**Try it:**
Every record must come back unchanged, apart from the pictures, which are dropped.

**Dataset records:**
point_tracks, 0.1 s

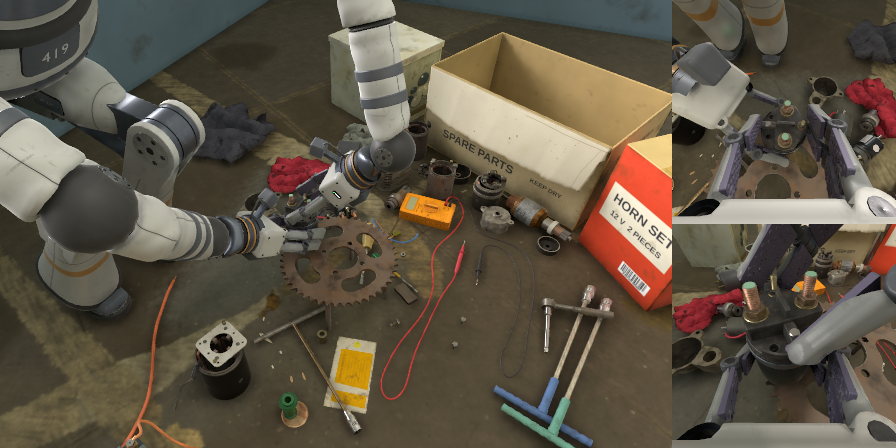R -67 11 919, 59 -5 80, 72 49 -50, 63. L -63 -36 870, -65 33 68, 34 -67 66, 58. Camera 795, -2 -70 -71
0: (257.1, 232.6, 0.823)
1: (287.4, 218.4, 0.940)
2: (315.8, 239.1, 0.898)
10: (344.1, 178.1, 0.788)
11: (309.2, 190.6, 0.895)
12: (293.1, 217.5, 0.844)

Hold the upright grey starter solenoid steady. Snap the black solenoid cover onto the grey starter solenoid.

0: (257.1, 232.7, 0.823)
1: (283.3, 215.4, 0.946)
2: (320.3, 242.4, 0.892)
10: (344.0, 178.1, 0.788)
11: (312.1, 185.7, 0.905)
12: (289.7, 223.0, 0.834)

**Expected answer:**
point_tracks, 0.1 s

R -67 11 919, 59 -5 80, 72 49 -50, 63. L -63 -36 870, -65 33 68, 34 -67 66, 58. Camera 795, -2 -70 -71
0: (257.1, 232.6, 0.823)
1: (287.4, 218.4, 0.940)
2: (315.8, 239.1, 0.898)
10: (344.1, 178.1, 0.788)
11: (309.2, 190.6, 0.895)
12: (293.1, 217.5, 0.844)

Hold the upright grey starter solenoid steady. Snap the black solenoid cover onto the grey starter solenoid.

0: (257.1, 232.7, 0.823)
1: (283.3, 215.4, 0.946)
2: (320.3, 242.4, 0.892)
10: (344.0, 178.1, 0.788)
11: (312.1, 185.7, 0.905)
12: (289.7, 223.0, 0.834)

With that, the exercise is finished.